Hi Gerhardus,

you allow 575 parallel requests with Apache. If something gets slow and you get more and more "W" states, this parallelism will really get used. Each parallel requests needs a connection to your Tomcat (unless it gets served directly by Apache), and each connection to Tomcat needs a thread to handle the request.

You didn't configure the number of threads for Tomcats AJP connector. The default is something like 200 threads. So you allow much more incoming parallelism on Apache, than you configured on you backend. Once you get above the 200 parallel requests, you should see messages like "all threads are busy" in your Tomcat log files.

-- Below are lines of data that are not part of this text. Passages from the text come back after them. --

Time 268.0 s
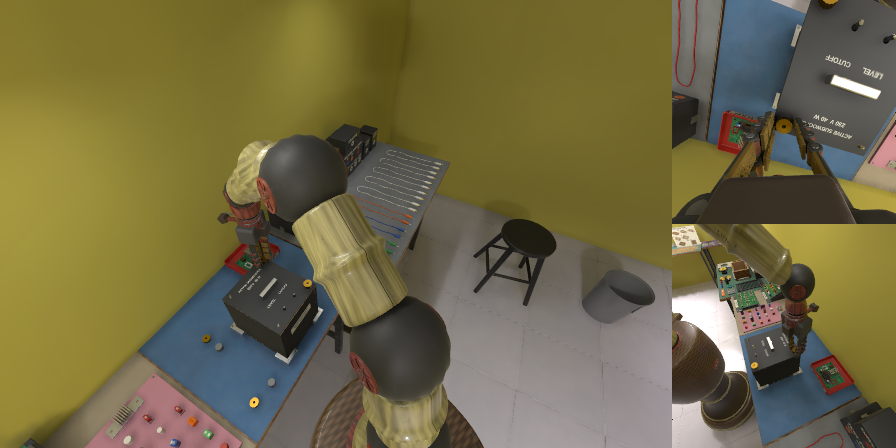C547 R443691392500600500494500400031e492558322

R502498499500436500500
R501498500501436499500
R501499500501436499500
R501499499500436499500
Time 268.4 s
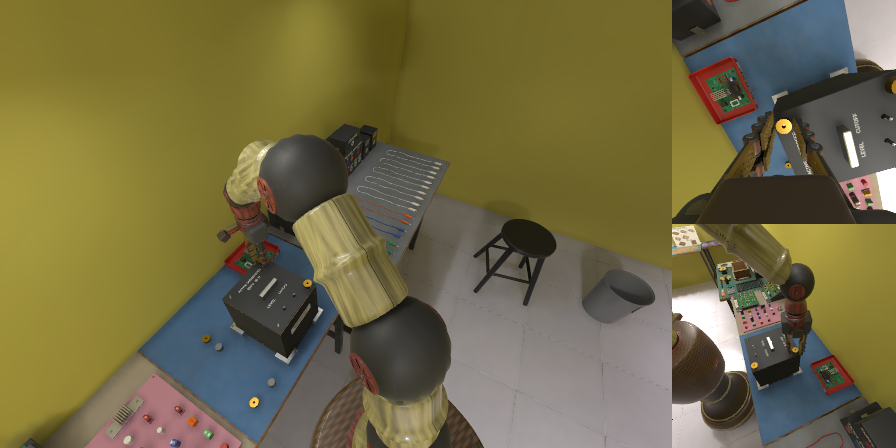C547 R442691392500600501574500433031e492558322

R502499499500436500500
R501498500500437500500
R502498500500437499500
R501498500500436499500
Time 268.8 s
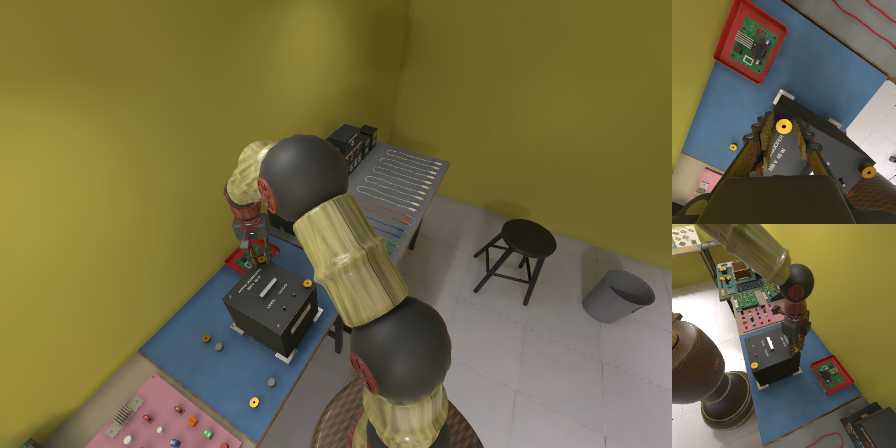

But: This doesn't really explain, why you get into a situation, where that many requests need to be run in parallel. If your requests start to queue up (more "W" than normally), you should do Java Thread Dumps for Tomcat (sending kill -QUIT) which will go to catalina.out. Those will tell you/us/your webapp developers, which parts of the code Tomcat or more likely your webapp is getting slow in.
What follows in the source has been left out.